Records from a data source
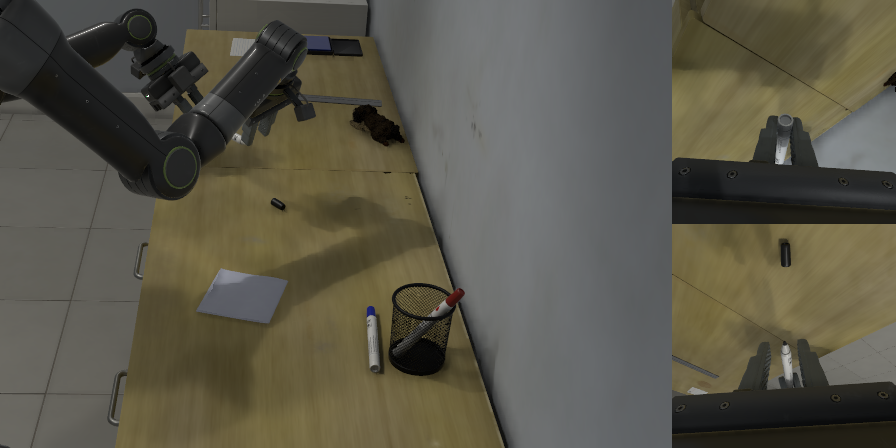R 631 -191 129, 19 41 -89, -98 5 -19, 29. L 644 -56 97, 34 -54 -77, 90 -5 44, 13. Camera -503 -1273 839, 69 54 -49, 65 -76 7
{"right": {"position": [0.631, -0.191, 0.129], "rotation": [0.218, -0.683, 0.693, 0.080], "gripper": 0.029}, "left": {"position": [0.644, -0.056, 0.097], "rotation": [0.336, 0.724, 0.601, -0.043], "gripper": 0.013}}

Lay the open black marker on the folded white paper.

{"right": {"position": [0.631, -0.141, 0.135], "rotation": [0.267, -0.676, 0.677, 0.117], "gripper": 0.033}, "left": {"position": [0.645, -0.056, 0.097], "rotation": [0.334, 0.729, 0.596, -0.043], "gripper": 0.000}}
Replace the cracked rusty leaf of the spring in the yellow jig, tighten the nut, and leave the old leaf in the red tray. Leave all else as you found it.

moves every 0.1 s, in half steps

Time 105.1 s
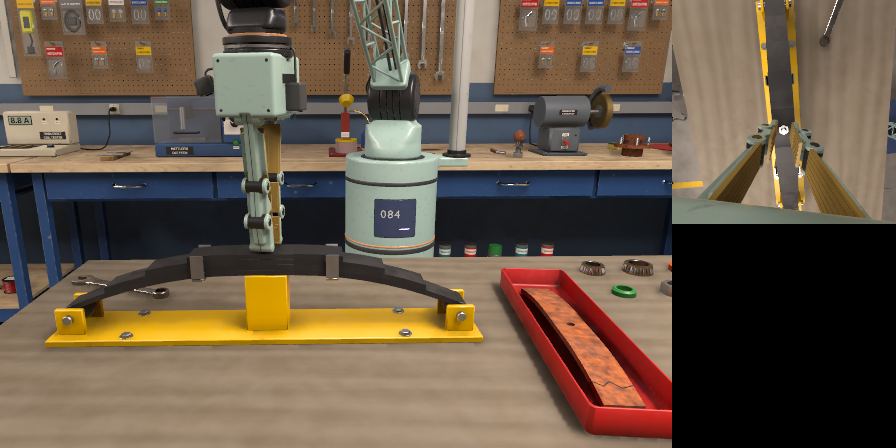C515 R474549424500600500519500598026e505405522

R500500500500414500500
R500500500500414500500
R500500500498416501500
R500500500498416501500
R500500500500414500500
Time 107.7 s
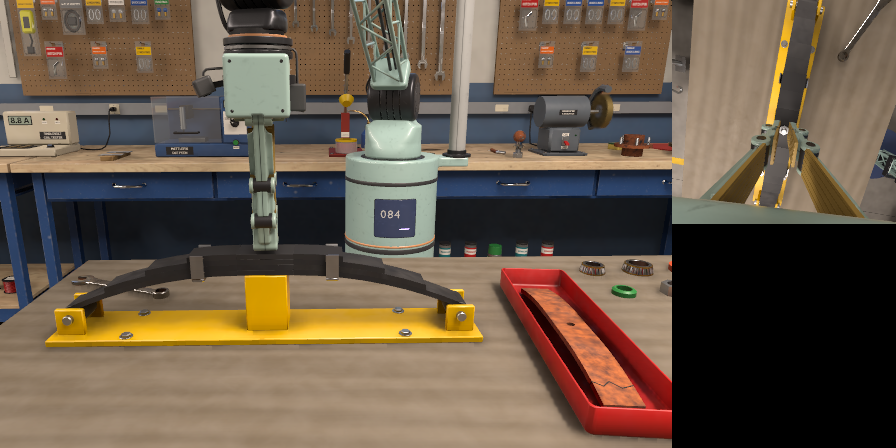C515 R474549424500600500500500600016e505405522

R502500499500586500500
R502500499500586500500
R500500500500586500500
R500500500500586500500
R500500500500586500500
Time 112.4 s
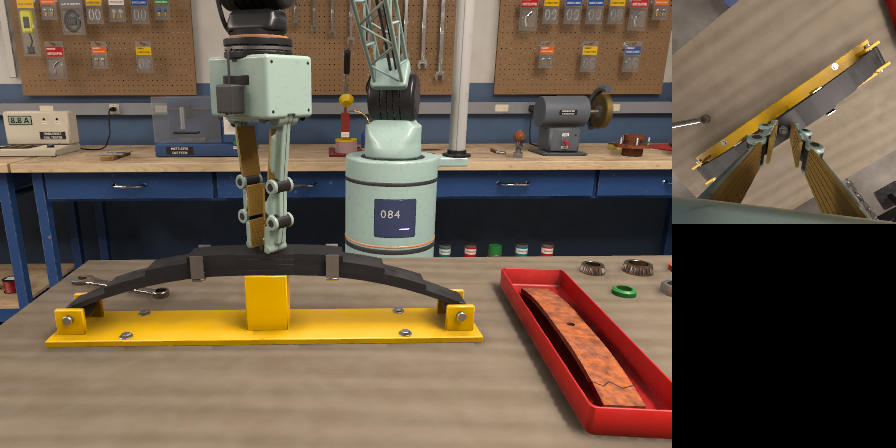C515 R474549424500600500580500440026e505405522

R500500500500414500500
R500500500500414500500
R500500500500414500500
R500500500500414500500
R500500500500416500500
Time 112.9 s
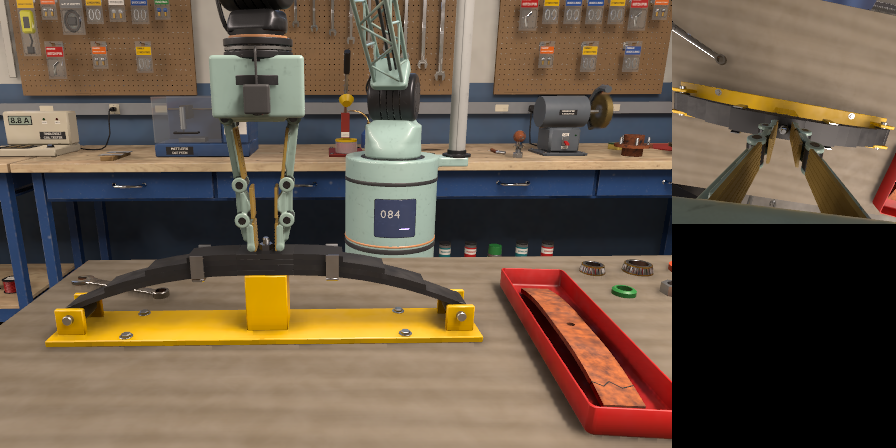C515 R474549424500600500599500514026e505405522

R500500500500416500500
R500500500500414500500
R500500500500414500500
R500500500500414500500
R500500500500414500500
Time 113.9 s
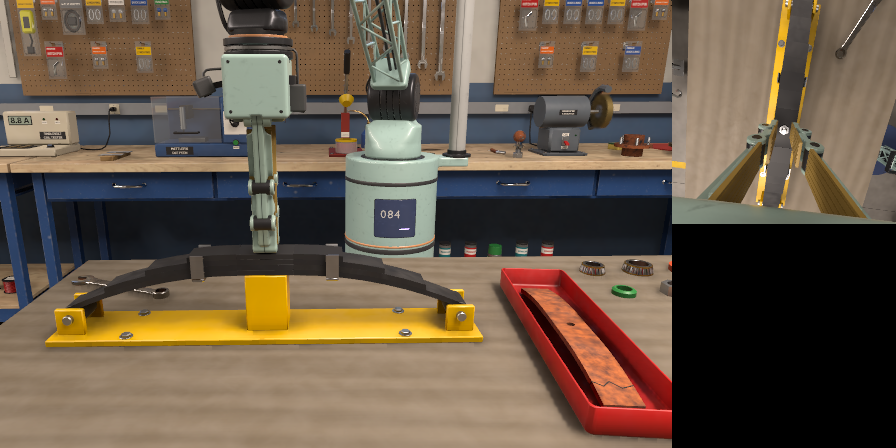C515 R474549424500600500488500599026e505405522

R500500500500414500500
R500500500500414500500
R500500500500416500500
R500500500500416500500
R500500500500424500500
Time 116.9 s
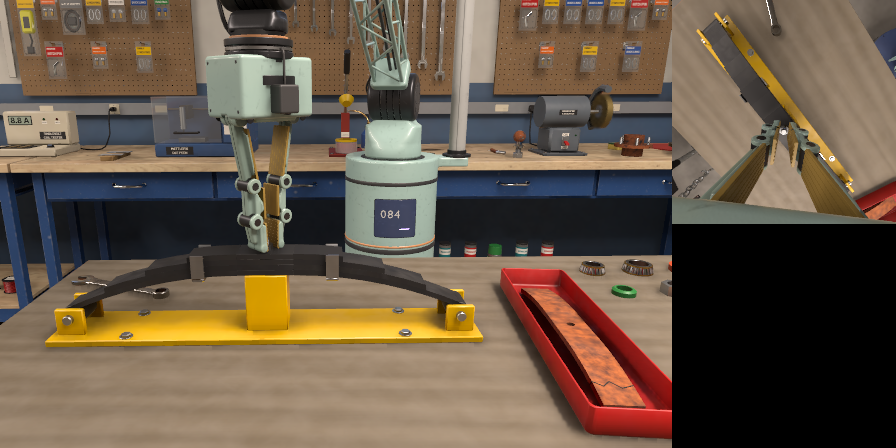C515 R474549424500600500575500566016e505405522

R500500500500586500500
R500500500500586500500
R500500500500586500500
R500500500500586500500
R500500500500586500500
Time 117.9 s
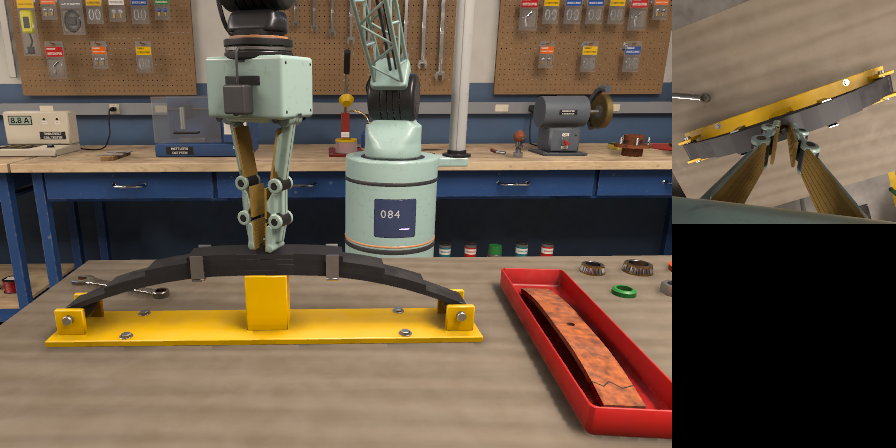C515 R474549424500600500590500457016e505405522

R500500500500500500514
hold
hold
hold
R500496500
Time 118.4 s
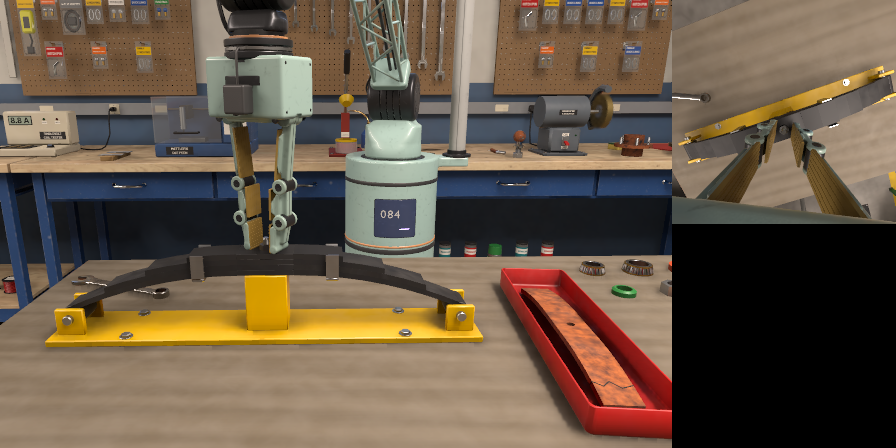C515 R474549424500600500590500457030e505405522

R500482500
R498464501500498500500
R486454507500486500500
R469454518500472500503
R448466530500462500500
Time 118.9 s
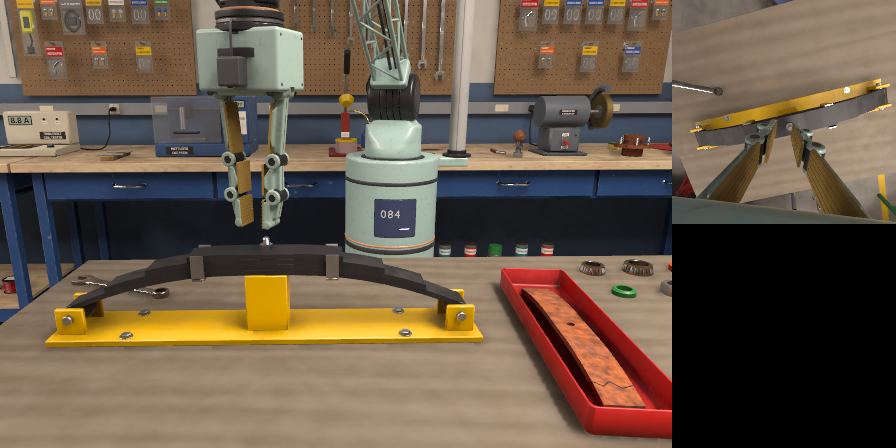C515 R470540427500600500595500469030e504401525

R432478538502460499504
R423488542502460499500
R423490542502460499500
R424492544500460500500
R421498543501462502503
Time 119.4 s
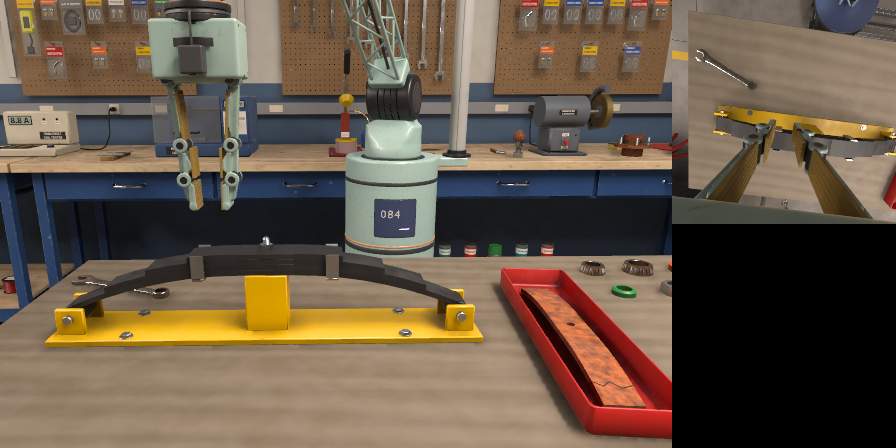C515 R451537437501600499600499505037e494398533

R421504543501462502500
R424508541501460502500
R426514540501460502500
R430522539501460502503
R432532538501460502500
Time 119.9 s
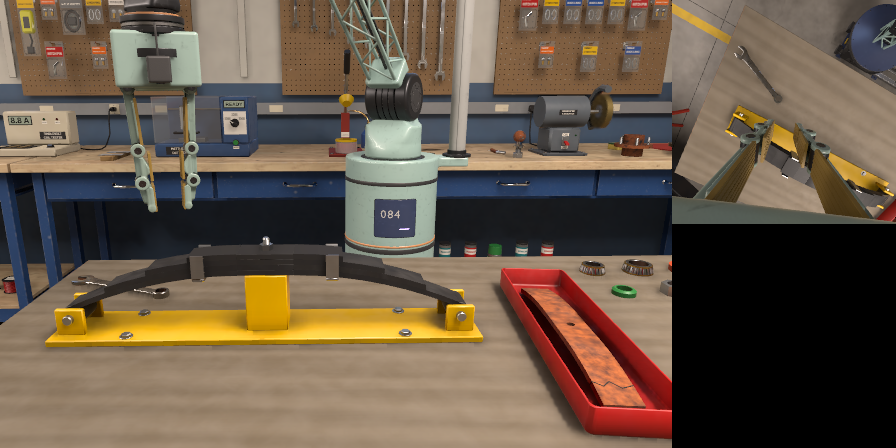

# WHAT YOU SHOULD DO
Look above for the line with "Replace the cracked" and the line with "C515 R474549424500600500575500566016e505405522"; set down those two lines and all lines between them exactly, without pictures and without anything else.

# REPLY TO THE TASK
Replace the cracked rusty leaf of the spring in the yellow jig, tighten the nut, and leave the old leaf in the red tray. Leave all else as you found it.

moves every 0.1 s, in half steps

Time 105.1 s
C515 R474549424500600500519500598026e505405522

R500500500500414500500
R500500500500414500500
R500500500498416501500
R500500500498416501500
R500500500500414500500
Time 107.7 s
C515 R474549424500600500500500600016e505405522

R502500499500586500500
R502500499500586500500
R500500500500586500500
R500500500500586500500
R500500500500586500500
Time 112.4 s
C515 R474549424500600500580500440026e505405522

R500500500500414500500
R500500500500414500500
R500500500500414500500
R500500500500414500500
R500500500500416500500
Time 112.9 s
C515 R474549424500600500599500514026e505405522

R500500500500416500500
R500500500500414500500
R500500500500414500500
R500500500500414500500
R500500500500414500500
Time 113.9 s
C515 R474549424500600500488500599026e505405522

R500500500500414500500
R500500500500414500500
R500500500500416500500
R500500500500416500500
R500500500500424500500
Time 116.9 s
C515 R474549424500600500575500566016e505405522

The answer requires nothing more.